Another goal of our project was to investigate the solid-state properties of V(III)/carboxylate clusters. Of special interest are the magnetic properties, since V(III) clusters can exhibit spin frustration and/or single molecule magnetic properties. In our first year efforts were hampered by the fact that in aqueous solution the clusters co-crystallize with other species; that is, pure materials can not be obtained. In our 2nd year we therefore focused on organic solvents. Procedures to crystallize trimeric V(III)/CH3OO(H) complexes are reported by Cotton et al. by reacting VCl3(THF)3 with either neat acidic acid or sodium acetate in CH2Cl2. However, our attempts using their methodology have been unsuccessful so far. 1H NMR measurements of the product solutions showed a surprising number of resonances at chemical shifts less than 10 ppm, indicating that multiple species are spontaneously forming in CH2Cl2. We have therefore recently initiated experiments using coordinating solvents such as THF, to prevent extensive polymerization and promote dissociation of the remaining chloride ligands of the VCl3(THF)3 reactant.
We have also explored the chemistry between other carboxylates and V(III) in aqueous solution using a variety of V(III) reactants. This has led to some surprises. For example, upon reacting V2(SO4)3 with thiodiacetic acid in the presence of NaCO3 (to deprotonate the ligand) and BaCO3 (to assist in the removal of sulfate as BaSO4), an eight-coordinate Ba2+ complex of S(CH3COO)2 was instead crystallized! Thiodiacetate provides 5 donor atoms for Ba2+. Structurally characterized Ba2+ complexes are rare. The aqueous solution chemistry of Ba2+ is also of interest, given that mining and dumping of industrial waste is a serious health concern in the US, due to leakage of Ba2+ into water supplies. Crystals of the same complex could also be obtained simply by reacting BaCl2 with thiodiacetate.

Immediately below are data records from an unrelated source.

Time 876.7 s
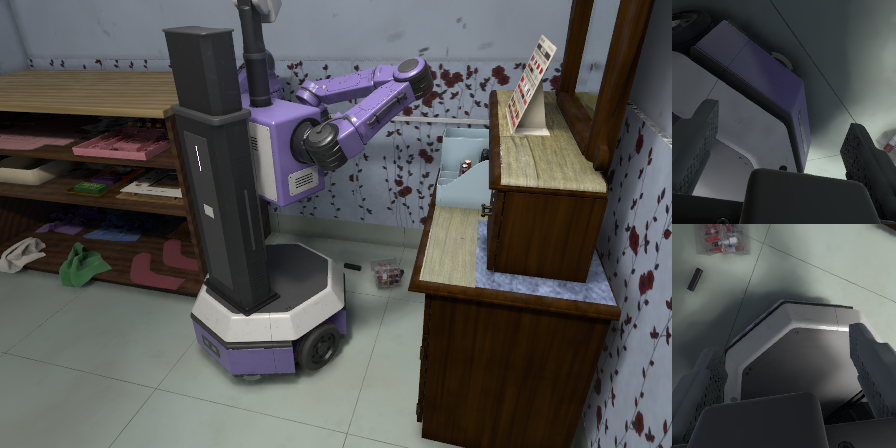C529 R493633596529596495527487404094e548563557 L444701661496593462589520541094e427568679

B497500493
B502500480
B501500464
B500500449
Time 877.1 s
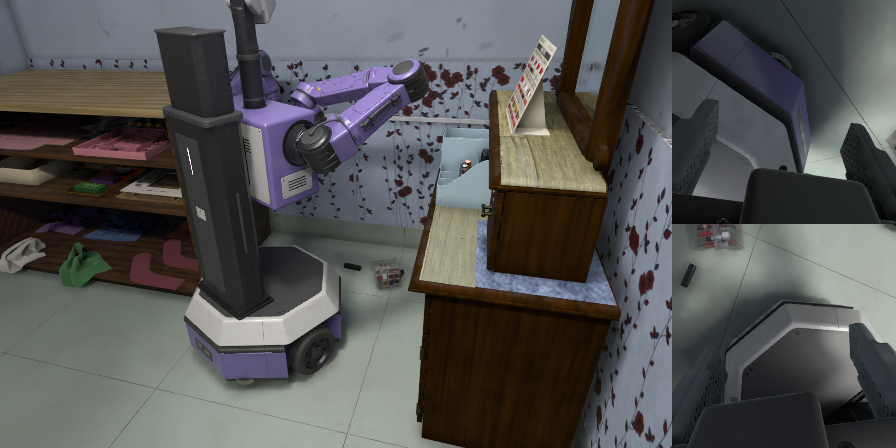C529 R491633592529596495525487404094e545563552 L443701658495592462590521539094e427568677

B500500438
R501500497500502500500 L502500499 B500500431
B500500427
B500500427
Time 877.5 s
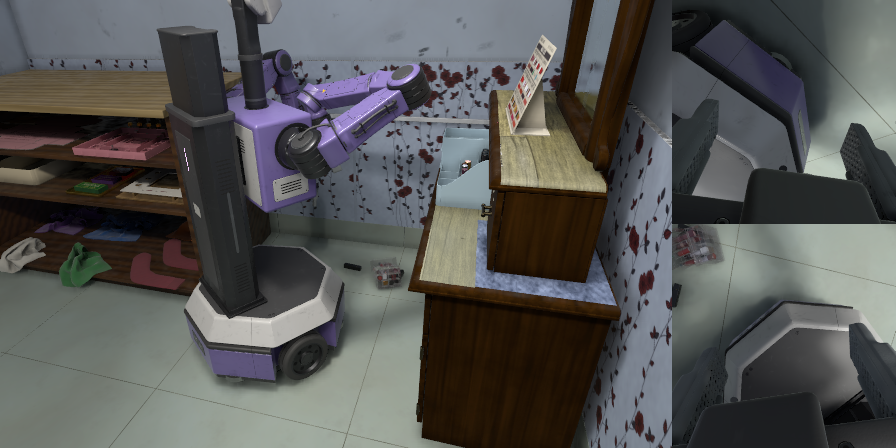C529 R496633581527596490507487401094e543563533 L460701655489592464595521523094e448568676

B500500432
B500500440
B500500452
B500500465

The graduate student, Riya Mukherjee, supported by this grant, has recently completed her PhD coursework requirements. The requested one year time extension will allow her to work further on this project, including obtaining V(III)/carboxylate complexes suitable for magnetic susceptibility measurements and speciation studies for these systems.
Budget Statement: From September 2006-August 2007 this grant was used for chemicals and supplies and to support Riya Mukherjee on a RA position from Spring 2007 onwards. The remaining grant money will be used for the same purposes.